Colin wanted to back away, but it would look ridiculous. Andrew matched his six-foot-one height, but he looked pure slim in that expensive tan blazer. Not intimidating at all. “This party is for people who helped John move into Fergus’s flat today. Lovely of you to show up after all the work’s done.”

“I wanted to help, but unfortunately I’d an event to attend.”

“The annual meeting of the Useless Friends Society?”

Andrew shook his head sadly. “No, I canceled my membership after our last gala, when everyone ‘forgot’ to bring a covered dish.” He posed with inverted-finger-commas up, as if awaiting applause.

“Colin MacDuff.” He bit down on the words. “Is my name.”
It’s in your phone’s contacts, or at least it was.

Andrew snapped his fingers. “Yes! Colin. You were on the tip of my tongue. Your name, I mean,” he added with a flirtatious flick of his brown lashes.

I was on more than the tip
, Colin thought, his mouth watering at the memory of a darkened warehouse corner.

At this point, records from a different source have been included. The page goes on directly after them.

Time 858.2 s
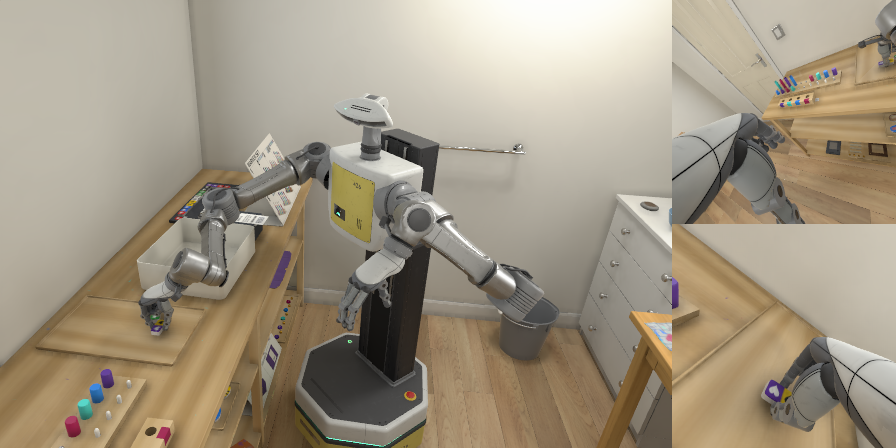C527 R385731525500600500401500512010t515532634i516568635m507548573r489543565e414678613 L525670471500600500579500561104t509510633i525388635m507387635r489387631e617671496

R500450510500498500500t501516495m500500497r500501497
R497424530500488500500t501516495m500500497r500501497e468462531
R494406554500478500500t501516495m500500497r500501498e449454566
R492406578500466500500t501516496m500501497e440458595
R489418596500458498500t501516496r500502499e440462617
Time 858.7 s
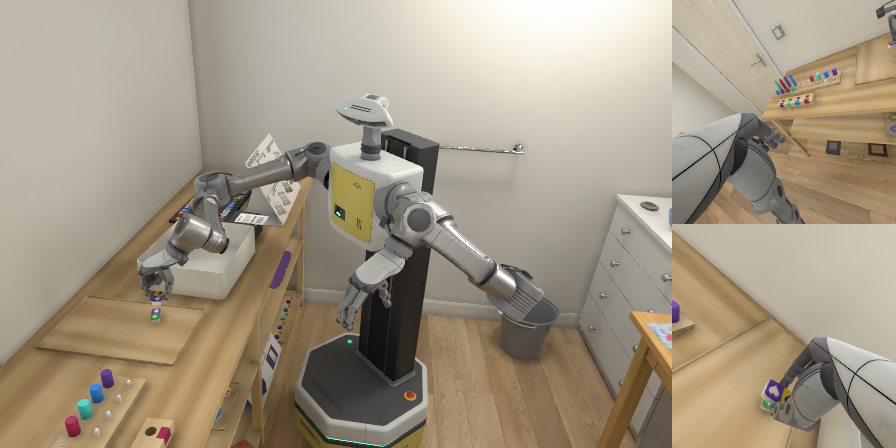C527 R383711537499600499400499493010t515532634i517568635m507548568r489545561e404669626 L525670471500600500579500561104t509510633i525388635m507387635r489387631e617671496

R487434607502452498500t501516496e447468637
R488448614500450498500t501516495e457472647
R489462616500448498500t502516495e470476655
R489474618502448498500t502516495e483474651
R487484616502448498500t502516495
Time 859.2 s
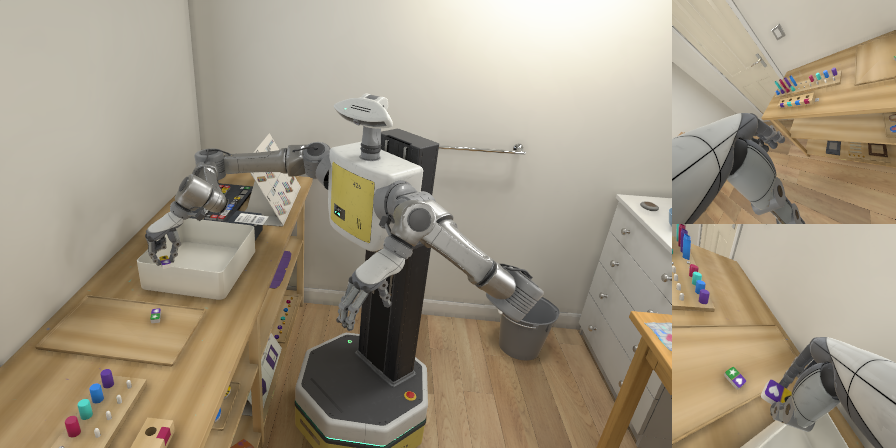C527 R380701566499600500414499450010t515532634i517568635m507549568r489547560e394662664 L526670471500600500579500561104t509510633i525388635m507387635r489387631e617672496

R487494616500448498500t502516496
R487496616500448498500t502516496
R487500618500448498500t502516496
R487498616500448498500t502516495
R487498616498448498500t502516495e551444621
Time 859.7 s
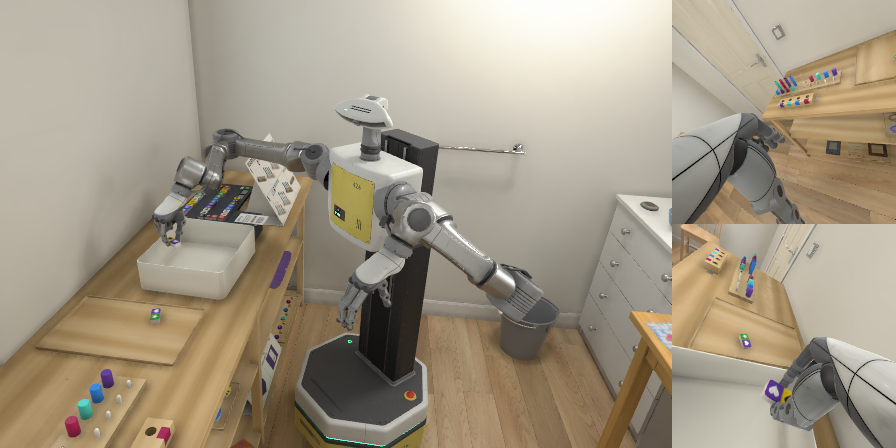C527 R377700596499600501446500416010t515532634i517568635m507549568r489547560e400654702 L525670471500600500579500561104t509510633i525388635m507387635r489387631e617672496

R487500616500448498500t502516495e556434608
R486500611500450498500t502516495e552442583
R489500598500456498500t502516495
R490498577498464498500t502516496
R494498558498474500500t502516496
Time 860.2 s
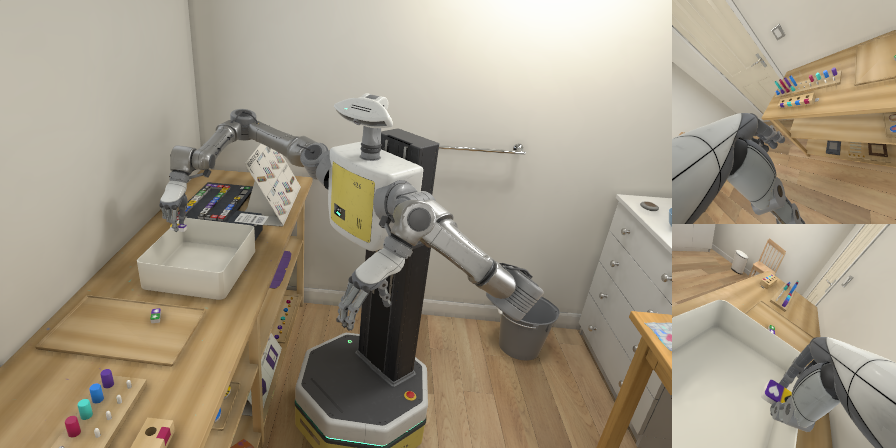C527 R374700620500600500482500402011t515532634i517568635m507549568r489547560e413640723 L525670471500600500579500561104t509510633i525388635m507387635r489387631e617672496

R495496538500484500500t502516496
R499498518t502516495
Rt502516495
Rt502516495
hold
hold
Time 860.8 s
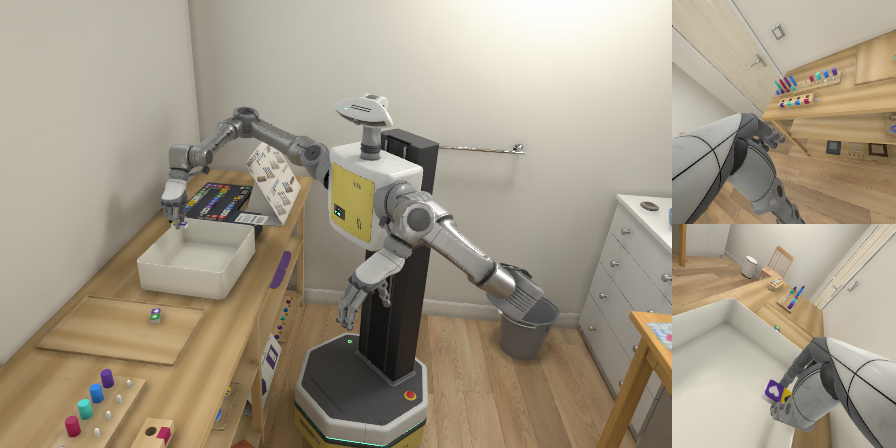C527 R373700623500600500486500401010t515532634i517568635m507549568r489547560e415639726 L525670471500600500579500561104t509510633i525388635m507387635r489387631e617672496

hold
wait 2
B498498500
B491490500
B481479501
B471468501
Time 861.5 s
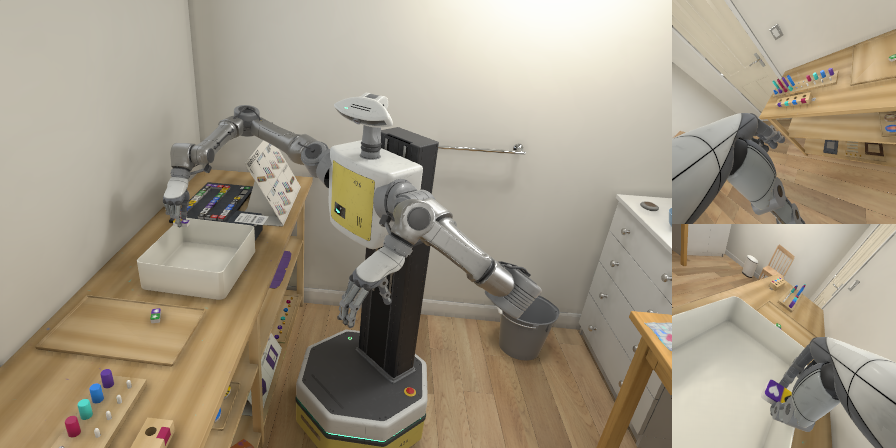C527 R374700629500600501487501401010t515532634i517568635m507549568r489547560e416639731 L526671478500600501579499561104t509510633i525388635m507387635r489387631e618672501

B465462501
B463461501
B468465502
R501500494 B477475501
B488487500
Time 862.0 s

Of techno music pumping, warm hands roaming. Then a hotel-room key slipped into his pocket, a fragile promise breathed into his ear:
See you soon.

“I didn’t catch your surname, however,” Andrew continued. “I would’ve remembered that. The MacDuffs were once Earls of Fife, until the fourteenth century, when the male line failed and the title passed to a Stewart, I believe.”

Colin felt his eyes glaze over. Not from boredom at the history lesson—in fact, he was relieved Andrew didn’t quote
Macbeth
to him, like most people did when they learned his surname. His focus was blurred by the scent of Andrew’s cologne, and the memory of how it had lingered on Colin’s collar for two days.

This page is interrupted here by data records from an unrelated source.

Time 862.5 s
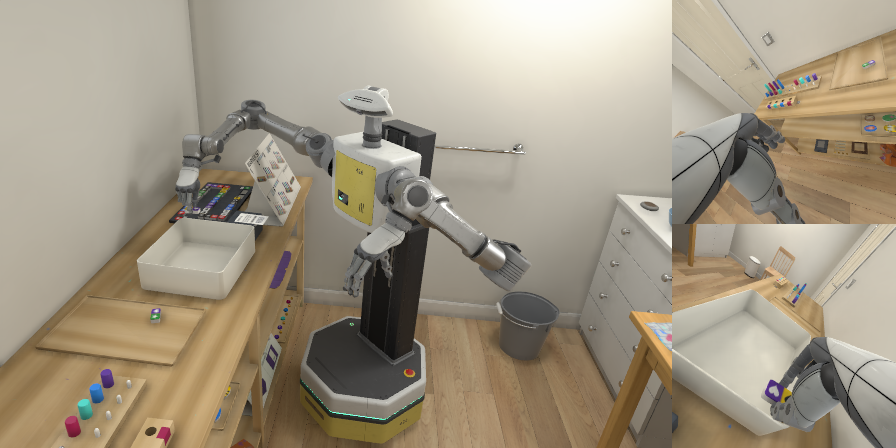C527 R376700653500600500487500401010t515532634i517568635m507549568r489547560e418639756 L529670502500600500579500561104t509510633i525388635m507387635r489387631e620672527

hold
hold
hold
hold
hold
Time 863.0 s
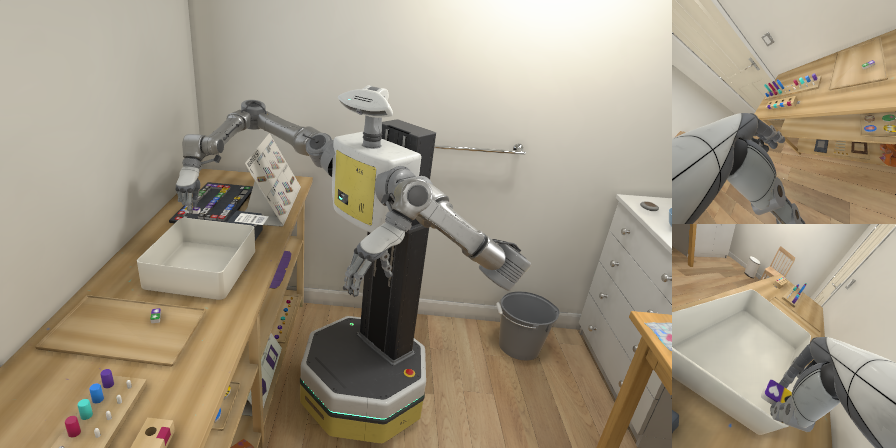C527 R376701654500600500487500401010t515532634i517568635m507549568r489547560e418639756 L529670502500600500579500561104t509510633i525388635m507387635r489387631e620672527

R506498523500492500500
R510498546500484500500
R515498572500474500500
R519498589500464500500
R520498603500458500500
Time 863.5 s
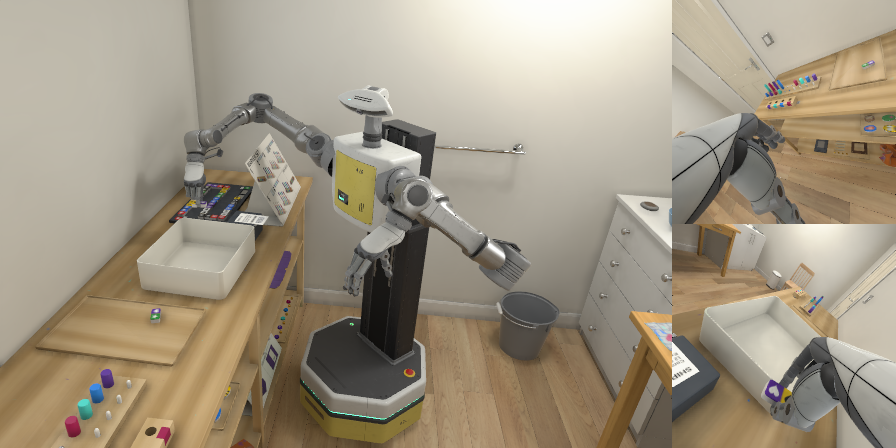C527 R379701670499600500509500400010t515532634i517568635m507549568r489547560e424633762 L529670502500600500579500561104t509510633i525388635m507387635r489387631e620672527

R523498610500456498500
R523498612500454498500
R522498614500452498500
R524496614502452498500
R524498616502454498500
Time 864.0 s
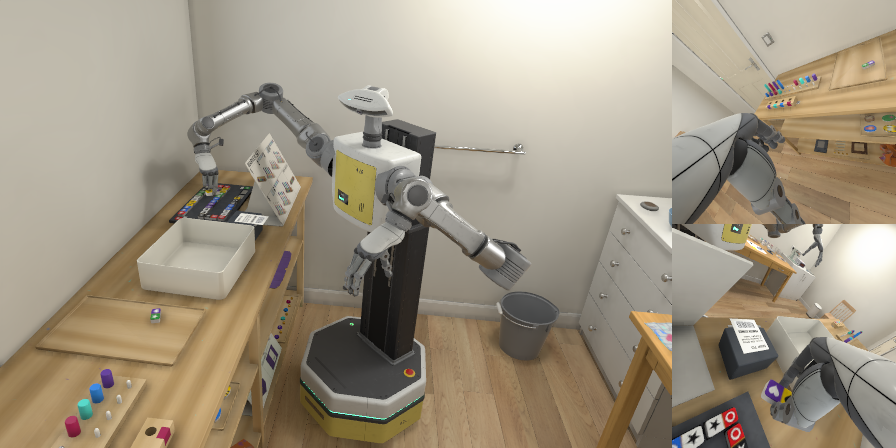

“Have you ever visited MacDuff Castle?” Andrew asked, running his fingers down, then up, the pearlesque buttons on his white dress shirt in what seemed a nervous gesture.

“Doubt they’d let me in,” Colin said, wondering whether each of those buttons was worth more than his own wardrobe.

“Oh, anyone can go. It’s in ruins. Completely fallen to pieces.”

“Sounds like my sort of castle.”

Andrew laughed, a loud and inelegant chortle for one so sophisticated. He turned and opened two of the three beers he’d fetched from the fridge, then handed one to Colin. “To falling castles.”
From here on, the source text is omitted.